Following my data analysis project on the global impact of the pandemic, I was interested in seeing whether global happiness was also affected by the virus.
The dataset used in this project contains updated data from the World Happiness Report currated by Kaggle user mathurinache
. Data was collected over a period of 8 years (2015 to 2022).
Project Outline
- Data Ingestion & Cleaning
- Exploratory Data Analysis & Visualization
- Happiness Score Prediction using Regression
- Clustering Analysis Based on Factors Affecting Happiness
- Summary
Project Summary & Conclusions
Data Curation
Following data ingestion and cleaning, the dataset contained 10 columns and ~1300 records
Variables | Description |
---|---|
Year | Reporting year |
Country | Country name |
Happiness Score | Happiness score |
Economy (GDP per Capita) | Score based on the country’s gross domestic profit |
Family | Score based on the country’s social support systems |
Health (Life Expectancy) | Score based on the country’s life expectancy |
Freedom | Score based on the citizen’s freedom to make life choices |
Trust (Government Corruption) | Score based on the citizen’s perception of corruption in the government |
Generosity | Score based on the citizen’s perception of generosity |
Happiness Rank | The country’s overall performance relative to other nations |
Data Exploration and Analysis
To investigate differences in global happiness before and after the pandemic, I divided the dataset into two periods (pre: 2015 to 2018 and post: 2019 to 2022). Overall, no significant changes were observed in happiness ranking between both periods.
Generally, developed countries, including the US, Canada, Australia and Scandinavian countries (Norway, Findland) achieved the highest happiness scores across the globe.

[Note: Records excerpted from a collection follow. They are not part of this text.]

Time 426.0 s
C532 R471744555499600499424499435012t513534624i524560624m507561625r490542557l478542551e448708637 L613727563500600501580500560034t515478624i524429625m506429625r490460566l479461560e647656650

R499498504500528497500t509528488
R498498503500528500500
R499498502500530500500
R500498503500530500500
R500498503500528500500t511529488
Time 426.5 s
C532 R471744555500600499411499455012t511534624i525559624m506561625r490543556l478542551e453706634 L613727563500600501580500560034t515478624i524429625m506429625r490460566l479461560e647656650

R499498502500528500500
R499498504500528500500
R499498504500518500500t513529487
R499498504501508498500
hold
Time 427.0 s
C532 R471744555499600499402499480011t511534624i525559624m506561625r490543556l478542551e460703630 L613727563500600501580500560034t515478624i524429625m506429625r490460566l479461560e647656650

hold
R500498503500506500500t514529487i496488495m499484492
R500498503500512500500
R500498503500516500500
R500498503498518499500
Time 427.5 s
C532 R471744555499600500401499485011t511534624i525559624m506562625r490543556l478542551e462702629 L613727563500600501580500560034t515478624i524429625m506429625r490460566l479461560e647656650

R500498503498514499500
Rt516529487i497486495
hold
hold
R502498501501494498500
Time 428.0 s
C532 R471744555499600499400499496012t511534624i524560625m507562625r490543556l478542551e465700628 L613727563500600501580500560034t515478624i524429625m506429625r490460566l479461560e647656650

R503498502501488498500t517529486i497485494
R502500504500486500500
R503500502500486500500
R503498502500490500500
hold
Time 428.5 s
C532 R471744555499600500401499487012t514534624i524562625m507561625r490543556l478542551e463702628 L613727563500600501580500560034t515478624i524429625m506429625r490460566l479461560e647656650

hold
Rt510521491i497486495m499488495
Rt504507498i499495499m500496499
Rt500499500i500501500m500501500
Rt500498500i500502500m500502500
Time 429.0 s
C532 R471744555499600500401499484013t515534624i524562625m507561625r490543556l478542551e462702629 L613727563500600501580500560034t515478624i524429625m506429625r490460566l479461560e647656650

On the other hand, third wold countries, particularly African nations, are reportedly the least happy in the world.
Regression and Clustering Analysis
Following EDA, I evaluated the performance of five regression models in predicting a nation’s happiness score based on its economy, and other factors
Results:
Model | Accuracy (%) |
---|---|
LinearRegression | 77.1 |
SVR | 79.5 |
DecisionTreeRegressor | 54.6 |
RandomForestRegressor | 78.4 |
MLPRegressor | 72.2 |
Overall, the SVR and Random Forest models performed better than other regression models with prediction accuracies of ~80%. The Decision Tree Regressor performed poorly compared to other models with an accuracy of ~55%.
I also wanted to tease out the characteristics that separated “happy” countries from other nations of the world. Consequently, I conducted a clustering analysis on the dataset using the KMeans algorithm. Interestingly, I found that global happiness is highly correlated with a countrie’s GDP, which in turn influences other factors considered, including life expectancy and generosity. Therefore, a bias likely exists in the way we as humans determine happiness on the global scale.